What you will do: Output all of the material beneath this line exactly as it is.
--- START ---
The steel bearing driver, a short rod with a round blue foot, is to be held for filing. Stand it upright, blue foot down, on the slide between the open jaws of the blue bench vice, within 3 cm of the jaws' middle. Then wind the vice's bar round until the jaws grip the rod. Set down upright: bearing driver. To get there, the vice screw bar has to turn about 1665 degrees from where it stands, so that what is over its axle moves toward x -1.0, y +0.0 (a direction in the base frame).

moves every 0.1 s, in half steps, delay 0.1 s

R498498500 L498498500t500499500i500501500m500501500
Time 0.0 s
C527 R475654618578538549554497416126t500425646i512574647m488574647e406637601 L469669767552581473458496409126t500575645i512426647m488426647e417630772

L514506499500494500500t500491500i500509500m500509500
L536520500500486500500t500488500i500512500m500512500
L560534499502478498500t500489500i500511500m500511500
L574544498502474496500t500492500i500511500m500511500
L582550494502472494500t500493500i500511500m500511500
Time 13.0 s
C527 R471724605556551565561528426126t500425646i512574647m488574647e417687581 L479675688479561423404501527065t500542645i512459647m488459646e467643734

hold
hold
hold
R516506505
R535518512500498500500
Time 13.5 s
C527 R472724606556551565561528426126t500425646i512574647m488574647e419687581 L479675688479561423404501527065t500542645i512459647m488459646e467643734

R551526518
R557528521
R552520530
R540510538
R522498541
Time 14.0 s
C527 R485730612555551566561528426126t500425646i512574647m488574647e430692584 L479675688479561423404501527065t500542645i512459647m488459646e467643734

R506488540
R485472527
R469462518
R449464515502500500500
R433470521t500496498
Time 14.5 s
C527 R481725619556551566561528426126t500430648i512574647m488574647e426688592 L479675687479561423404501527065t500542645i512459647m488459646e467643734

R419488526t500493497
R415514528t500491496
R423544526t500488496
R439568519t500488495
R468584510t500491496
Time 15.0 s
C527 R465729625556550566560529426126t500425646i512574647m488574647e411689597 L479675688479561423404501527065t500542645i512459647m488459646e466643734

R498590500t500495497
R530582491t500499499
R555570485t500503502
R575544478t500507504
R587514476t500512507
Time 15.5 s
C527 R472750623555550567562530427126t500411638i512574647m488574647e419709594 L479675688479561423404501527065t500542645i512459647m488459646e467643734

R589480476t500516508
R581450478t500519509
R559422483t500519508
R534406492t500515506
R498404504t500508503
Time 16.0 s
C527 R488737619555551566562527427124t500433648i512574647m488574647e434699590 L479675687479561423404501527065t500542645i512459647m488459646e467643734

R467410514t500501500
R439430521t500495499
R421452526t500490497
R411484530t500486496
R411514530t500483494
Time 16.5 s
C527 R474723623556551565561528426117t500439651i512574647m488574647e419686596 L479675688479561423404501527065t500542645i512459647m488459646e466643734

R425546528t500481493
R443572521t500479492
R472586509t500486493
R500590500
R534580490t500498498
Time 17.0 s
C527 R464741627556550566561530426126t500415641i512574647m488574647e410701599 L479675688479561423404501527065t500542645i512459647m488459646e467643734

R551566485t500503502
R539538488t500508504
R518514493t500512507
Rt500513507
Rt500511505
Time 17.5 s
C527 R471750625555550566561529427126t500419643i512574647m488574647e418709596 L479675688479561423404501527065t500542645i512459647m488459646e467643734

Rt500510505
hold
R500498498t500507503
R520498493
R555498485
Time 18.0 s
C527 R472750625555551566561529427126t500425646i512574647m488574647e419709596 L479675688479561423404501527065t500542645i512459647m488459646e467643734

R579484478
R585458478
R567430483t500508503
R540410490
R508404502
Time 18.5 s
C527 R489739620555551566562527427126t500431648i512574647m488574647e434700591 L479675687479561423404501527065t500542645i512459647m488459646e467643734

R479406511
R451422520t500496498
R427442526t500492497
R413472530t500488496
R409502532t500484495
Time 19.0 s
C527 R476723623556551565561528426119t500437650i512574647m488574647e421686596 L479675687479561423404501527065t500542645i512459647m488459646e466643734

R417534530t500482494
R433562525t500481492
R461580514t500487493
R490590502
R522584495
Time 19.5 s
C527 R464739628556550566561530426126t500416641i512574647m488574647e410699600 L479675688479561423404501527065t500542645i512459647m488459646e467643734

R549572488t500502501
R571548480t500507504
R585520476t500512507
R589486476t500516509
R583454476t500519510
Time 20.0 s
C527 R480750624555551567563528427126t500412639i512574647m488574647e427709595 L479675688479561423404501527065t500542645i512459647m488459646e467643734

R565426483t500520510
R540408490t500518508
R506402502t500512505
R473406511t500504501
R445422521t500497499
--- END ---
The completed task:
The steel bearing driver, a short rod with a round blue foot, is to be held for filing. Stand it upright, blue foot down, on the slide between the open jaws of the blue bench vice, within 3 cm of the jaws' middle. Then wind the vice's bar round until the jaws grip the rod. Set down upright: bearing driver. To get there, the vice screw bar has to turn about 1665 degrees from where it stands, so that what is over its axle moves toward x -1.0, y +0.0 (a direction in the base frame).

moves every 0.1 s, in half steps, delay 0.1 s

R498498500 L498498500t500499500i500501500m500501500
Time 0.0 s
C527 R475654618578538549554497416126t500425646i512574647m488574647e406637601 L469669767552581473458496409126t500575645i512426647m488426647e417630772

L514506499500494500500t500491500i500509500m500509500
L536520500500486500500t500488500i500512500m500512500
L560534499502478498500t500489500i500511500m500511500
L574544498502474496500t500492500i500511500m500511500
L582550494502472494500t500493500i500511500m500511500
Time 13.0 s
C527 R471724605556551565561528426126t500425646i512574647m488574647e417687581 L479675688479561423404501527065t500542645i512459647m488459646e467643734

hold
hold
hold
R516506505
R535518512500498500500
Time 13.5 s
C527 R472724606556551565561528426126t500425646i512574647m488574647e419687581 L479675688479561423404501527065t500542645i512459647m488459646e467643734

R551526518
R557528521
R552520530
R540510538
R522498541
Time 14.0 s
C527 R485730612555551566561528426126t500425646i512574647m488574647e430692584 L479675688479561423404501527065t500542645i512459647m488459646e467643734

R506488540
R485472527
R469462518
R449464515502500500500
R433470521t500496498
Time 14.5 s
C527 R481725619556551566561528426126t500430648i512574647m488574647e426688592 L479675687479561423404501527065t500542645i512459647m488459646e467643734

R419488526t500493497
R415514528t500491496
R423544526t500488496
R439568519t500488495
R468584510t500491496
Time 15.0 s
C527 R465729625556550566560529426126t500425646i512574647m488574647e411689597 L479675688479561423404501527065t500542645i512459647m488459646e466643734

R498590500t500495497
R530582491t500499499
R555570485t500503502
R575544478t500507504
R587514476t500512507
Time 15.5 s
C527 R472750623555550567562530427126t500411638i512574647m488574647e419709594 L479675688479561423404501527065t500542645i512459647m488459646e467643734

R589480476t500516508
R581450478t500519509
R559422483t500519508
R534406492t500515506
R498404504t500508503
Time 16.0 s
C527 R488737619555551566562527427124t500433648i512574647m488574647e434699590 L479675687479561423404501527065t500542645i512459647m488459646e467643734

R467410514t500501500
R439430521t500495499
R421452526t500490497
R411484530t500486496
R411514530t500483494
Time 16.5 s
C527 R474723623556551565561528426117t500439651i512574647m488574647e419686596 L479675688479561423404501527065t500542645i512459647m488459646e466643734

R425546528t500481493
R443572521t500479492
R472586509t500486493
R500590500
R534580490t500498498
Time 17.0 s
C527 R464741627556550566561530426126t500415641i512574647m488574647e410701599 L479675688479561423404501527065t500542645i512459647m488459646e467643734

R551566485t500503502
R539538488t500508504
R518514493t500512507
Rt500513507
Rt500511505
Time 17.5 s
C527 R471750625555550566561529427126t500419643i512574647m488574647e418709596 L479675688479561423404501527065t500542645i512459647m488459646e467643734

Rt500510505
hold
R500498498t500507503
R520498493
R555498485
Time 18.0 s
C527 R472750625555551566561529427126t500425646i512574647m488574647e419709596 L479675688479561423404501527065t500542645i512459647m488459646e467643734

R579484478
R585458478
R567430483t500508503
R540410490
R508404502
Time 18.5 s
C527 R489739620555551566562527427126t500431648i512574647m488574647e434700591 L479675687479561423404501527065t500542645i512459647m488459646e467643734

R479406511
R451422520t500496498
R427442526t500492497
R413472530t500488496
R409502532t500484495
Time 19.0 s
C527 R476723623556551565561528426119t500437650i512574647m488574647e421686596 L479675687479561423404501527065t500542645i512459647m488459646e466643734

R417534530t500482494
R433562525t500481492
R461580514t500487493
R490590502
R522584495
Time 19.5 s
C527 R464739628556550566561530426126t500416641i512574647m488574647e410699600 L479675688479561423404501527065t500542645i512459647m488459646e467643734

R549572488t500502501
R571548480t500507504
R585520476t500512507
R589486476t500516509
R583454476t500519510
Time 20.0 s
C527 R480750624555551567563528427126t500412639i512574647m488574647e427709595 L479675688479561423404501527065t500542645i512459647m488459646e467643734

R565426483t500520510
R540408490t500518508
R506402502t500512505
R473406511t500504501
R445422521t500497499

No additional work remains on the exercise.